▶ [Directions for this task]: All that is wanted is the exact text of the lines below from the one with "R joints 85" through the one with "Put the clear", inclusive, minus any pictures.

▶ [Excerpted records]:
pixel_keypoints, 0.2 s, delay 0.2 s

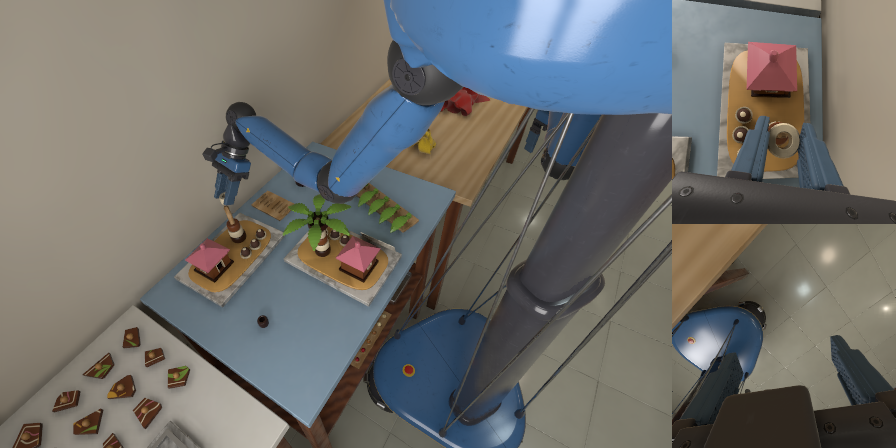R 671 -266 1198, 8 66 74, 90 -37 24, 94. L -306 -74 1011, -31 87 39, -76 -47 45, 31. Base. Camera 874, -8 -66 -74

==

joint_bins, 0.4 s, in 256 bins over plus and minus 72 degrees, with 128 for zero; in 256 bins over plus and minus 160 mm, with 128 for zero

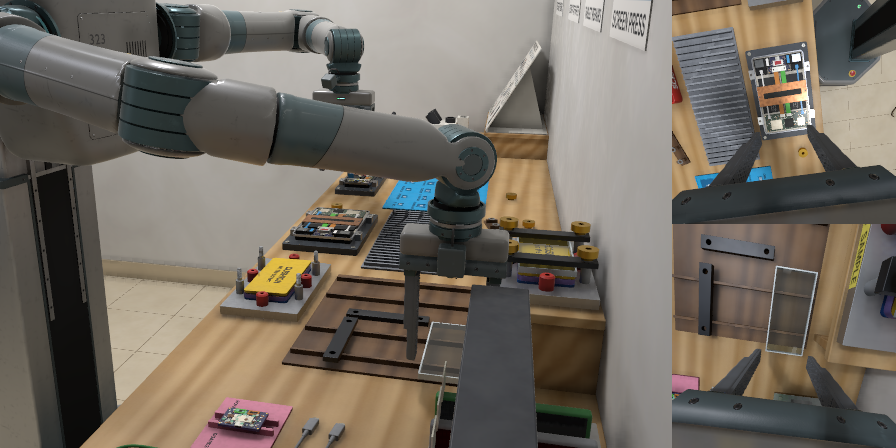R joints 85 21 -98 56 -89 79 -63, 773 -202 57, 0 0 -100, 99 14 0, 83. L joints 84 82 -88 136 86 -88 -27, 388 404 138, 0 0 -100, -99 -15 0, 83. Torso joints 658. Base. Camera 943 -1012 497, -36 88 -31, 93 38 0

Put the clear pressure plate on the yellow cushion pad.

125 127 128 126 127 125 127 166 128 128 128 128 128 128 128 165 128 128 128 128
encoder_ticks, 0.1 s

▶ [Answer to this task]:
R joints 85 21 -98 56 -89 79 -63, 773 -202 57, 0 0 -100, 99 14 0, 83. L joints 84 82 -88 136 86 -88 -27, 388 404 138, 0 0 -100, -99 -15 0, 83. Torso joints 658. Base. Camera 943 -1012 497, -36 88 -31, 93 38 0

Put the clear pressure plate on the yellow cushion pad.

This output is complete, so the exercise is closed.